Self-drive at record numbers, but there are risks

People on cattle stations cannot recall in recent memory seeing the roadside stops so full of caravans and holiday makers, says NT Cattlemen’s Association CEO Ashley Manicaros in a media release, after travelling between Tennant Creek and Darwin.

 

“I was surprised to see one roadside stop just north of Hi Way Inn between Daly Waters and Dunmurra with around 20 caravans parked for the evening.

 

“It was similar at other stops as well. Most of the roadhouses were also full.”

 

But Mr Manicaros says while all of this is very good for tourism it also poses risks.

 

Many drivers are not used to road trains: “I witnessed a couple of instances where drivers either underestimated the space they would need to overtake or the speed they would need to generate to overtake.

 

“I also came across visitors who were camped on the side of the road at random locations and at the front of cattle station gates.

 

“It is important the visitors are aware of their obligations especially with the removal of rubbish or the starting of fires.

 

“Under no circumstances should visitors open gates unless they have been invited directly on to the property.
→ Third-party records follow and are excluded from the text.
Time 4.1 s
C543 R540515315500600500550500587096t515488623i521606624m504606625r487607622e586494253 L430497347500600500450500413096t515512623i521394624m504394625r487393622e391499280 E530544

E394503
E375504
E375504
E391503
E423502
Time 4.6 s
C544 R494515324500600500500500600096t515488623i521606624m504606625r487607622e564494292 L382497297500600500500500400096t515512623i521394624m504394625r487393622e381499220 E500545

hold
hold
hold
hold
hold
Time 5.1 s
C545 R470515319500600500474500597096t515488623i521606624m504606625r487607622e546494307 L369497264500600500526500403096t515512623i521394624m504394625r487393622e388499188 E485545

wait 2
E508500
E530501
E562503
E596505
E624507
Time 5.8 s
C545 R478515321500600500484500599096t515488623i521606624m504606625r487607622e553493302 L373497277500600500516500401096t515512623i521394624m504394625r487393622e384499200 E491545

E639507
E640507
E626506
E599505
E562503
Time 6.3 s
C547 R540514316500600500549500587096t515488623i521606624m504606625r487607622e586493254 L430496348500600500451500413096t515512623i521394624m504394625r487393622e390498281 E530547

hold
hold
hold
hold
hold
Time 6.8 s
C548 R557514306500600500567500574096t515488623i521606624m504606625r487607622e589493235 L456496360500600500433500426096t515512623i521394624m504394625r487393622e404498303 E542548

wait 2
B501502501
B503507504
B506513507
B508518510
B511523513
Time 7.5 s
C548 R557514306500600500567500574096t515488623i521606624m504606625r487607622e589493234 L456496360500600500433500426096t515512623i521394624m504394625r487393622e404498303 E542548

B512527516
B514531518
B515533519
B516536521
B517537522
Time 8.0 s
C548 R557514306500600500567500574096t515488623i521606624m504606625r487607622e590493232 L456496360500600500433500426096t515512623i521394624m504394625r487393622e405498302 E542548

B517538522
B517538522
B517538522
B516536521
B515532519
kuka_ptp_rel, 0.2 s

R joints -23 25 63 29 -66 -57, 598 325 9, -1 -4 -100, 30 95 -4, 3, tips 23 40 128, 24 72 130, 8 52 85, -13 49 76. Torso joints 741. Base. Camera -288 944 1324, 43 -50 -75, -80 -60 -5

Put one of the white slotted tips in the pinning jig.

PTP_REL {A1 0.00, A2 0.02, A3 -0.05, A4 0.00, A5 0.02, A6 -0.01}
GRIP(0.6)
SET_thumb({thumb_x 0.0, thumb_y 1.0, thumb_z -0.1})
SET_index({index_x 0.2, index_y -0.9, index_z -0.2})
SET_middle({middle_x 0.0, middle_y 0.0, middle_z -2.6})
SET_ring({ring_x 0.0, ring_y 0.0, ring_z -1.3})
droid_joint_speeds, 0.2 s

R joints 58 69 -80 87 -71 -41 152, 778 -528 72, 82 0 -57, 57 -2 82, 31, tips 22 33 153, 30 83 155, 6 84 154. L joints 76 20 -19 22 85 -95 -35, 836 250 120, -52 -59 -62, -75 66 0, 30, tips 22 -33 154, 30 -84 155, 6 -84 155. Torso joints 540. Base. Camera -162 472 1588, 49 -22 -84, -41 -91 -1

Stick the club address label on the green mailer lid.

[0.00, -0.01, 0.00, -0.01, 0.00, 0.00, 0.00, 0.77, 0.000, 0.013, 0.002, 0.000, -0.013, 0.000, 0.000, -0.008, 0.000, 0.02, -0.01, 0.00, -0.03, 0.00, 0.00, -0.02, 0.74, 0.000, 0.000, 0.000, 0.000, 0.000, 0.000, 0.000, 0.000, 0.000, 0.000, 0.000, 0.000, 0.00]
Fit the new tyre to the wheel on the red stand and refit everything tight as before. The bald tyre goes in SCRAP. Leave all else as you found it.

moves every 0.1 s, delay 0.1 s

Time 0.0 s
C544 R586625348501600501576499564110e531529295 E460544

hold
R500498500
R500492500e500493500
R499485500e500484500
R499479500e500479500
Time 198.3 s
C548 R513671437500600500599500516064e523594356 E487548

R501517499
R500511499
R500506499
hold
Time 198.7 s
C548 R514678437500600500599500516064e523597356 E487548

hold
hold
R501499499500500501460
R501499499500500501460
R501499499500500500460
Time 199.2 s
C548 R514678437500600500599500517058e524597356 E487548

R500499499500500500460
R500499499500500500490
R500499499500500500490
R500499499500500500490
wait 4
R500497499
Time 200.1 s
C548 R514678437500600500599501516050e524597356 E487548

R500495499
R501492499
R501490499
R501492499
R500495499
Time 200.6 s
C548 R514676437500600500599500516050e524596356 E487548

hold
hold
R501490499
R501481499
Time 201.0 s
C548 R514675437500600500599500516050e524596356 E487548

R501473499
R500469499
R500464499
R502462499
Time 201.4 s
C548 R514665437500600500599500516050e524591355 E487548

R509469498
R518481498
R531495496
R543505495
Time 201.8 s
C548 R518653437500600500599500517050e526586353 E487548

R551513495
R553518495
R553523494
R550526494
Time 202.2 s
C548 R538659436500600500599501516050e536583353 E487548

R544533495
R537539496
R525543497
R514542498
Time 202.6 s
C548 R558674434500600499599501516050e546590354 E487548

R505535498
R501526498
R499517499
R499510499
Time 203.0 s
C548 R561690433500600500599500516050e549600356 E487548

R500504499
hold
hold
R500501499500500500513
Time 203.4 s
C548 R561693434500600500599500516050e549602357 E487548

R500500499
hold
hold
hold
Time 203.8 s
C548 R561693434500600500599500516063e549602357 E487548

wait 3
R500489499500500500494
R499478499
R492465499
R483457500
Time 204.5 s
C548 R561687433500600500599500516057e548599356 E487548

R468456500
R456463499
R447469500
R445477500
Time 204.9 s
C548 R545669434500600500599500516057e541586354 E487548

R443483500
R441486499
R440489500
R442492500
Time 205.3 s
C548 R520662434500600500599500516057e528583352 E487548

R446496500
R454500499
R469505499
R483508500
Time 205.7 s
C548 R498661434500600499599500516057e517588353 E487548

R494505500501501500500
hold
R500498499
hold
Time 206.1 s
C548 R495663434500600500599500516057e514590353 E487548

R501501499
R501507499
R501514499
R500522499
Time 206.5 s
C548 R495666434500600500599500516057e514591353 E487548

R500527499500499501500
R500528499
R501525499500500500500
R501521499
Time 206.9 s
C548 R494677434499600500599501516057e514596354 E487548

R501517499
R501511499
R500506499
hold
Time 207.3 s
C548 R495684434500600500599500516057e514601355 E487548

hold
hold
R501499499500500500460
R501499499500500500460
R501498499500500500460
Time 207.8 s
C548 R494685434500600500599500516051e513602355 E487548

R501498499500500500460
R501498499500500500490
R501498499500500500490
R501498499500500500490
The public should remember that these properties are private and should be respected as such.

 

“There is also livestock wandering around looking for water or feed so an open gate can create problems.”

 

Mr Manicaros suggests:–

 

• Plan the trip – build in extra time in the trip for longer travel times, fuel stop times, mealtimes .

 

• Stay only in structured rest stops, do not simply camp along the road corridor. Stay where it says you can please – don’t assume you can stay wherever you want.

 

• When you do stay be vigilant and conscious of risks around weeds, general rubbish, fires not controlled, and black waste.

 

“With the October closure of climbing Uluru many have taken the opportunity to travel here,” he says.